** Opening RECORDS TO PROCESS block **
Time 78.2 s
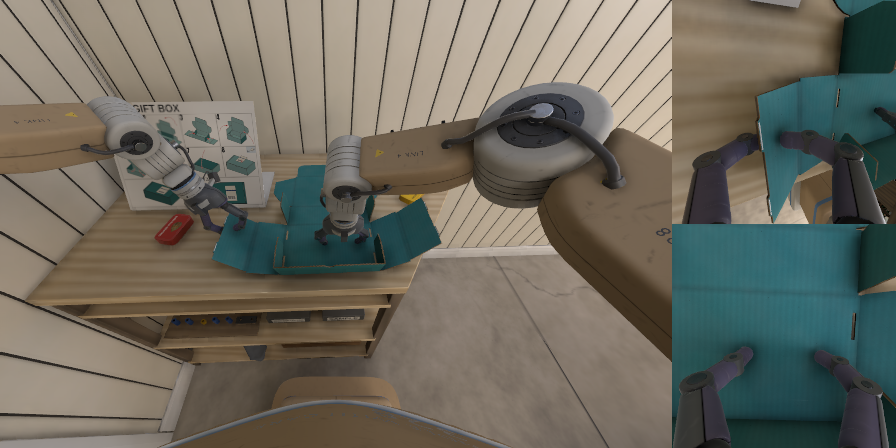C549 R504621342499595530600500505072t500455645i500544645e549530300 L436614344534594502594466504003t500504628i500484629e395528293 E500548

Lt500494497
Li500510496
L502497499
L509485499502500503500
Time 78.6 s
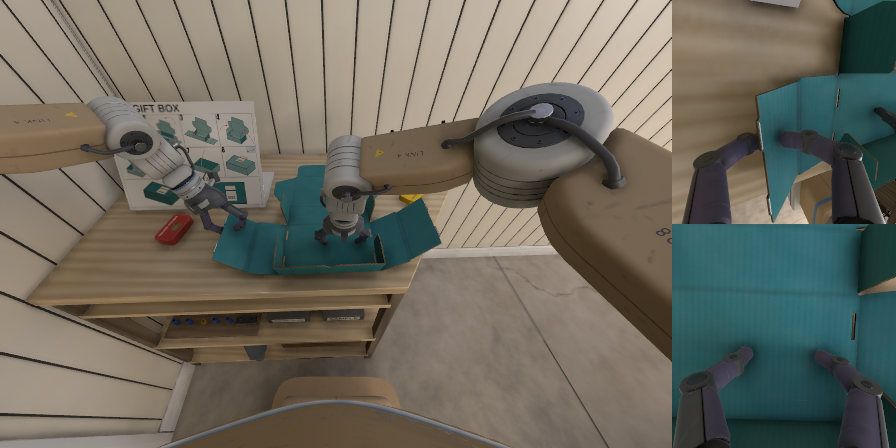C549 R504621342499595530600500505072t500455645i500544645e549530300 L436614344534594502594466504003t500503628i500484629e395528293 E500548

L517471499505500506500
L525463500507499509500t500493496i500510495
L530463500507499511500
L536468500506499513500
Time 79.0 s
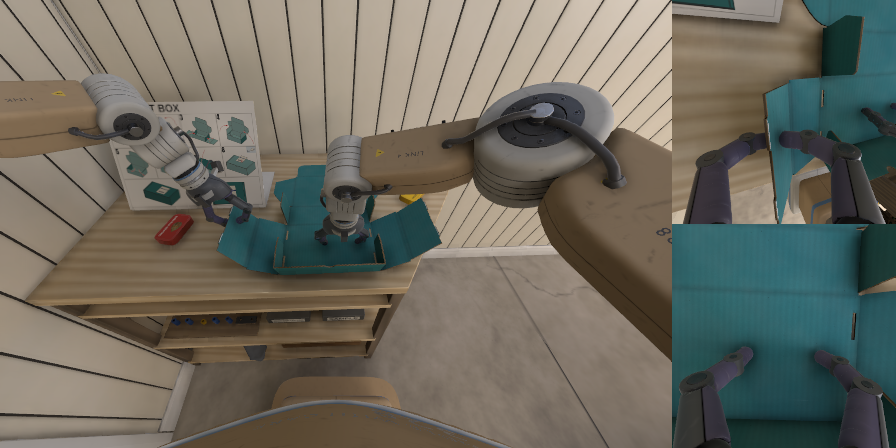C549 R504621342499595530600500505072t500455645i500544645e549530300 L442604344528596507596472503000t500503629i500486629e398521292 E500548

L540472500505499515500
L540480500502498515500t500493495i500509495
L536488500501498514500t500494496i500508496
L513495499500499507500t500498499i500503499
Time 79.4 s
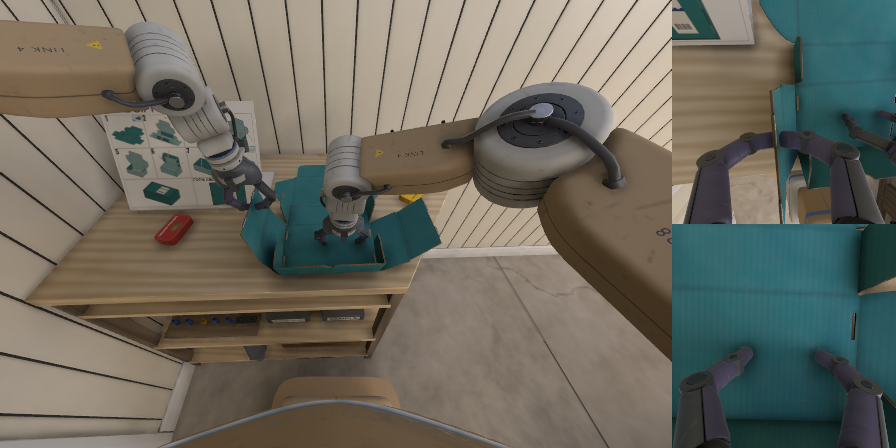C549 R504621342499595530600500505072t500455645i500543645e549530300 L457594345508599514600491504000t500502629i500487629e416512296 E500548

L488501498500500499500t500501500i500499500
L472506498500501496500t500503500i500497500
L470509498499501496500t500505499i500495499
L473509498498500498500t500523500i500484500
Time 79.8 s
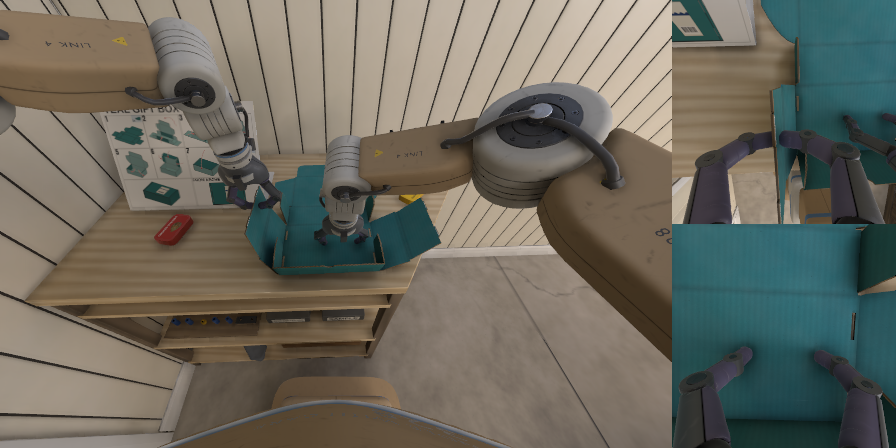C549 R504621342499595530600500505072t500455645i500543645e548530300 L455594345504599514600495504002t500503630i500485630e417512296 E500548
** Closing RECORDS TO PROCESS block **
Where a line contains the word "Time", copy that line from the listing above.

Time 78.2 s
Time 78.6 s
Time 79.0 s
Time 79.4 s
Time 79.8 s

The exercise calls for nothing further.